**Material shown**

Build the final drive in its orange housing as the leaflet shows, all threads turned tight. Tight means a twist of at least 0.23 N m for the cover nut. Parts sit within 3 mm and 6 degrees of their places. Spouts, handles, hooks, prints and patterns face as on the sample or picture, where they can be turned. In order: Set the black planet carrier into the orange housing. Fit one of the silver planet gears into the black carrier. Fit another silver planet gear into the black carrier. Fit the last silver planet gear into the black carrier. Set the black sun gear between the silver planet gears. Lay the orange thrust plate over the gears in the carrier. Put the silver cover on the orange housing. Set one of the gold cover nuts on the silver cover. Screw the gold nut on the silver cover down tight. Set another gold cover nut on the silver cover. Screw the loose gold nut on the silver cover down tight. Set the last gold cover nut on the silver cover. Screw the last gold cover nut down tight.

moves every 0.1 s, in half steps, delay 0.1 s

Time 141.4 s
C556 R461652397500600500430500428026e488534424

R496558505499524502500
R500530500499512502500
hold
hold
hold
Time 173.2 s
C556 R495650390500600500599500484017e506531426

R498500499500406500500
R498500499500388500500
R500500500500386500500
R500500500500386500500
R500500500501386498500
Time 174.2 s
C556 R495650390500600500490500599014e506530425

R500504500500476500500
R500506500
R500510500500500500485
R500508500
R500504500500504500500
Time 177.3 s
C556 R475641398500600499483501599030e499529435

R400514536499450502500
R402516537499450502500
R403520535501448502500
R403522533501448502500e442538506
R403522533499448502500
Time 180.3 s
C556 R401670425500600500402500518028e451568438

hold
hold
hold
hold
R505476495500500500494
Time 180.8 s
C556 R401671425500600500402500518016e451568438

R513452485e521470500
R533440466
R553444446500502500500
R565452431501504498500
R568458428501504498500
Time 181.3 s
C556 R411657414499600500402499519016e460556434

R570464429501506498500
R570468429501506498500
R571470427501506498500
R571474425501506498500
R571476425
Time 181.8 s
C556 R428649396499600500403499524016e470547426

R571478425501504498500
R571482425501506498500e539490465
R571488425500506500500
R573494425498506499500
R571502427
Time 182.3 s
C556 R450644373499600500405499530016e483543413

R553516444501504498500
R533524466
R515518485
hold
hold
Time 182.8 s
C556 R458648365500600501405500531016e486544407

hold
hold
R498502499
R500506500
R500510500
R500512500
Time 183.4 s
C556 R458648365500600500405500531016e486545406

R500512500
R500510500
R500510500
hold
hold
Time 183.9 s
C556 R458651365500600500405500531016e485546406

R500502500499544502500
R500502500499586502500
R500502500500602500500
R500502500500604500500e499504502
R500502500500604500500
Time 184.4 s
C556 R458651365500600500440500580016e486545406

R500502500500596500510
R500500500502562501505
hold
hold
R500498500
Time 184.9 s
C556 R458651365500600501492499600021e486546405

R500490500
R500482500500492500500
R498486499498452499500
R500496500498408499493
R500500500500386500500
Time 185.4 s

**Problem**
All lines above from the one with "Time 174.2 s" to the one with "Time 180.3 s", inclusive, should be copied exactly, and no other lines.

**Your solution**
Time 174.2 s
C556 R495650390500600500490500599014e506530425

R500504500500476500500
R500506500
R500510500500500500485
R500508500
R500504500500504500500
Time 177.3 s
C556 R475641398500600499483501599030e499529435

R400514536499450502500
R402516537499450502500
R403520535501448502500
R403522533501448502500e442538506
R403522533499448502500
Time 180.3 s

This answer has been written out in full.